Kivioja T*, Vähärautio A*, Karlsson K, Bonke M, Enge M, Linnarsson S, Taipale J. (2012) Nat Methods. 9, 72- 74. (*equal contribution) 

This paper describes a universal method that can be applied to counting the absolute number of molecules in a given sample. This stems from the idea that if each molecule in a sample is made unique prior amplification - for example with addition of a random sequence tag - one can simply count the number of unique molecules from an amplified sample to obtain the original number of molecules. The method completely eliminates PCR bias, a common problem in accurately determining the number of RNA or DNA molecules in a cell. In this paper, the method was applied to RNA-seq and the authors showed that it can be can be used to improve accuracy of almost any next generation sequencing method, including ChIP- sequencing, genome assembly, diagnostic applications and manufacturing process control and monitoring. and has become a golden standard in quantitative single-cell RNA-sequencing. For this paper, Anna developed a custom RNA-seq library preparation method to include UMIs and performed the RNA-seq experiments (Cited 339 times; Source: Google Scholar).

Sur IK, Hallikas O, Vähärautio A, Yan J, Turunen M, Enge M, Taipale M, Karhu A, Aaltonen LA, Taipale J. (2012)  Science. 338:1360-3.

In this paper,  the authors generated mice lacking Myc- 335, a putative Myc regulatory element that contains rs6983267. rs6983267 is a colon-cancer associated SNP that accounts for more human cancer-related morbidity than any other genetic variant or mutation. In Myc-335 null mice, Myc transcripts were expressed at modestly reduced levels with a pattern similar to that of wild-type mice. The mutant mice displayed no overt phenotype but when crossed with APCmin mice, mutant mice were markedly resistant to intestinal tumourigenesis. These results highlight the fact that although a disease-associated polymorphism typically has a relatively modest effect size, the element that it affects can be critically important for the underlying pathological process. Thus, we may harbor switches that might not compromise the normal development but can be critical for disease pathogenesis. For this paper, Anna analyzed transcriptomics data from which the authors identified a modest decrease in Myc exon expression (Cited 151 times, Source: Google Scholar).

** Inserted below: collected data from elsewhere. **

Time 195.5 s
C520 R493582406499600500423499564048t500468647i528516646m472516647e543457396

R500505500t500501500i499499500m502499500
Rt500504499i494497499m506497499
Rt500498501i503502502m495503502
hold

Bonke M, Turunen M, Sokolova M, Vähärautio A, Kivioja T, Taipale M, Björklund M, Taipale J. (2013) G3 (Bethesda). 3:75-90. 

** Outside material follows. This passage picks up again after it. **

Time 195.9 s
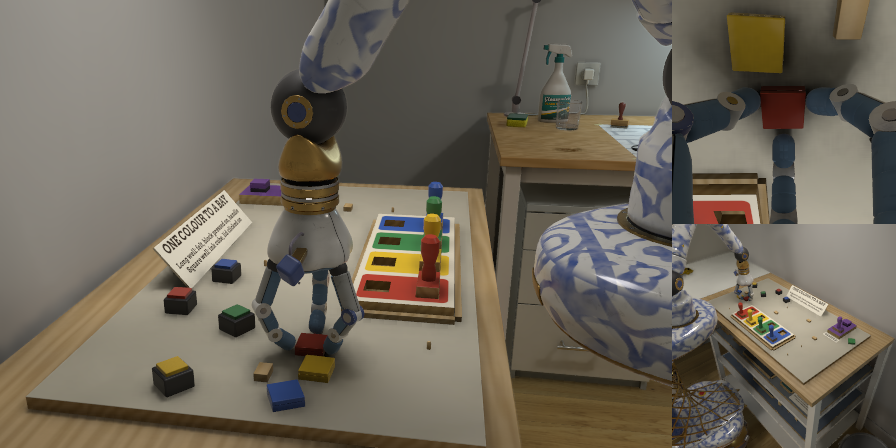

In this paper, the authors studied transcriptional networks that regulate the cell cycle in Drosophila melanogaster, and found two interconnected feedback circuits, of which one controls overall protein homeostasis and connects mribosome and proteasome, and another that controls protein synthesis capacity and connects the ribosome and Myc/Max. For this study, Anna developed the basic library preparation methodology that she later adapted to molecule counting and applied this initial version to a large number of custom RNA-seq libraries for Drosophila RNAi samples (Cited 21 times; Source: Google Scholar).